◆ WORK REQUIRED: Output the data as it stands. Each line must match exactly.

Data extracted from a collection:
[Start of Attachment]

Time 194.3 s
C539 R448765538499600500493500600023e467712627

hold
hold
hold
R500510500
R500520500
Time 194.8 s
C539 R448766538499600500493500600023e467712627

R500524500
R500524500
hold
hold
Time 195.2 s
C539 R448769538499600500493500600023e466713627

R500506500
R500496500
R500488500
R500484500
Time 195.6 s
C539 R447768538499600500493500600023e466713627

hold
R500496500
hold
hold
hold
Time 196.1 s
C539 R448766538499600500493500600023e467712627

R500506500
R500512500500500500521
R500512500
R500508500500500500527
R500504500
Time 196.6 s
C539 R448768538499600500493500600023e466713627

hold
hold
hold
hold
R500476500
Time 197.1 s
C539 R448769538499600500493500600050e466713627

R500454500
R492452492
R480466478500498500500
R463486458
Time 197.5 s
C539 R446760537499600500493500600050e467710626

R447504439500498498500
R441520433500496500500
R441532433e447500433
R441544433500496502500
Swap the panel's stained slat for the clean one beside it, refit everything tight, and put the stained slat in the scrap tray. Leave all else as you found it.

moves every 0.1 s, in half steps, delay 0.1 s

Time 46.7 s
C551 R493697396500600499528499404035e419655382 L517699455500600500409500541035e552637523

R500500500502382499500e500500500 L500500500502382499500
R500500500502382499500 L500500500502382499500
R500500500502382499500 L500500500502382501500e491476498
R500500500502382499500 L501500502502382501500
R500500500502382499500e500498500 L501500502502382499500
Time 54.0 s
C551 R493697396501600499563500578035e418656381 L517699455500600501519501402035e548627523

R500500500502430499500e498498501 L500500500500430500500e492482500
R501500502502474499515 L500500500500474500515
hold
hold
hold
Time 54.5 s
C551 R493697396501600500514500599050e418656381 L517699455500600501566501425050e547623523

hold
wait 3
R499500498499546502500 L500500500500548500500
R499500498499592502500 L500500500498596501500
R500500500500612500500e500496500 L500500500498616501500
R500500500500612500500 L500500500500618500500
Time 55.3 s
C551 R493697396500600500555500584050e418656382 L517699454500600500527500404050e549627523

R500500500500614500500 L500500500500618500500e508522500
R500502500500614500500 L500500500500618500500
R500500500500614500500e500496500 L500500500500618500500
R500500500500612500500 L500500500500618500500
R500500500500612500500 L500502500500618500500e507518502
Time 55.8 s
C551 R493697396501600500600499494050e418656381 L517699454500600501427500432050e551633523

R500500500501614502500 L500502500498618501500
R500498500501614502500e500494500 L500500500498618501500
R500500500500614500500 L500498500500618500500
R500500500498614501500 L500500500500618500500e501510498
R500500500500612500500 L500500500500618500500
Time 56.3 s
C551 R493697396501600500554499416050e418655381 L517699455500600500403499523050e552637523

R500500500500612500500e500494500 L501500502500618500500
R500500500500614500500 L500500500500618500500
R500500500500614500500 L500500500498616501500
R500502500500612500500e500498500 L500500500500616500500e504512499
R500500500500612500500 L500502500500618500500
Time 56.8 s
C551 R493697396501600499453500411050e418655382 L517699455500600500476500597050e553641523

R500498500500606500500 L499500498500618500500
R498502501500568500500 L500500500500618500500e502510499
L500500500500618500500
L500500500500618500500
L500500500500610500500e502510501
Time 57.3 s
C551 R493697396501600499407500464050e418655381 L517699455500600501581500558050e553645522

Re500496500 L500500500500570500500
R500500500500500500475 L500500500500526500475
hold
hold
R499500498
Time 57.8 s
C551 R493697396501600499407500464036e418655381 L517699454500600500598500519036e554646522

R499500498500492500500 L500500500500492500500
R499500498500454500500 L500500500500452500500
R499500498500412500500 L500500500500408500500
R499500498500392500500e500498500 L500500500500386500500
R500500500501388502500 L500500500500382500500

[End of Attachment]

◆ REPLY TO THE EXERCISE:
Time 194.3 s
C539 R448765538499600500493500600023e467712627

hold
hold
hold
R500510500
R500520500
Time 194.8 s
C539 R448766538499600500493500600023e467712627

R500524500
R500524500
hold
hold
Time 195.2 s
C539 R448769538499600500493500600023e466713627

R500506500
R500496500
R500488500
R500484500
Time 195.6 s
C539 R447768538499600500493500600023e466713627

hold
R500496500
hold
hold
hold
Time 196.1 s
C539 R448766538499600500493500600023e467712627

R500506500
R500512500500500500521
R500512500
R500508500500500500527
R500504500
Time 196.6 s
C539 R448768538499600500493500600023e466713627

hold
hold
hold
hold
R500476500
Time 197.1 s
C539 R448769538499600500493500600050e466713627

R500454500
R492452492
R480466478500498500500
R463486458
Time 197.5 s
C539 R446760537499600500493500600050e467710626

R447504439500498498500
R441520433500496500500
R441532433e447500433
R441544433500496502500
Swap the panel's stained slat for the clean one beside it, refit everything tight, and put the stained slat in the scrap tray. Leave all else as you found it.

moves every 0.1 s, in half steps, delay 0.1 s

Time 46.7 s
C551 R493697396500600499528499404035e419655382 L517699455500600500409500541035e552637523

R500500500502382499500e500500500 L500500500502382499500
R500500500502382499500 L500500500502382499500
R500500500502382499500 L500500500502382501500e491476498
R500500500502382499500 L501500502502382501500
R500500500502382499500e500498500 L501500502502382499500
Time 54.0 s
C551 R493697396501600499563500578035e418656381 L517699455500600501519501402035e548627523

R500500500502430499500e498498501 L500500500500430500500e492482500
R501500502502474499515 L500500500500474500515
hold
hold
hold
Time 54.5 s
C551 R493697396501600500514500599050e418656381 L517699455500600501566501425050e547623523

hold
wait 3
R499500498499546502500 L500500500500548500500
R499500498499592502500 L500500500498596501500
R500500500500612500500e500496500 L500500500498616501500
R500500500500612500500 L500500500500618500500
Time 55.3 s
C551 R493697396500600500555500584050e418656382 L517699454500600500527500404050e549627523

R500500500500614500500 L500500500500618500500e508522500
R500502500500614500500 L500500500500618500500
R500500500500614500500e500496500 L500500500500618500500
R500500500500612500500 L500500500500618500500
R500500500500612500500 L500502500500618500500e507518502
Time 55.8 s
C551 R493697396501600500600499494050e418656381 L517699454500600501427500432050e551633523

R500500500501614502500 L500502500498618501500
R500498500501614502500e500494500 L500500500498618501500
R500500500500614500500 L500498500500618500500
R500500500498614501500 L500500500500618500500e501510498
R500500500500612500500 L500500500500618500500
Time 56.3 s
C551 R493697396501600500554499416050e418655381 L517699455500600500403499523050e552637523

R500500500500612500500e500494500 L501500502500618500500
R500500500500614500500 L500500500500618500500
R500500500500614500500 L500500500498616501500
R500502500500612500500e500498500 L500500500500616500500e504512499
R500500500500612500500 L500502500500618500500
Time 56.8 s
C551 R493697396501600499453500411050e418655382 L517699455500600500476500597050e553641523

R500498500500606500500 L499500498500618500500
R498502501500568500500 L500500500500618500500e502510499
L500500500500618500500
L500500500500618500500
L500500500500610500500e502510501
Time 57.3 s
C551 R493697396501600499407500464050e418655381 L517699455500600501581500558050e553645522

Re500496500 L500500500500570500500
R500500500500500500475 L500500500500526500475
hold
hold
R499500498
Time 57.8 s
C551 R493697396501600499407500464036e418655381 L517699454500600500598500519036e554646522

R499500498500492500500 L500500500500492500500
R499500498500454500500 L500500500500452500500
R499500498500412500500 L500500500500408500500
R499500498500392500500e500498500 L500500500500386500500
R500500500501388502500 L500500500500382500500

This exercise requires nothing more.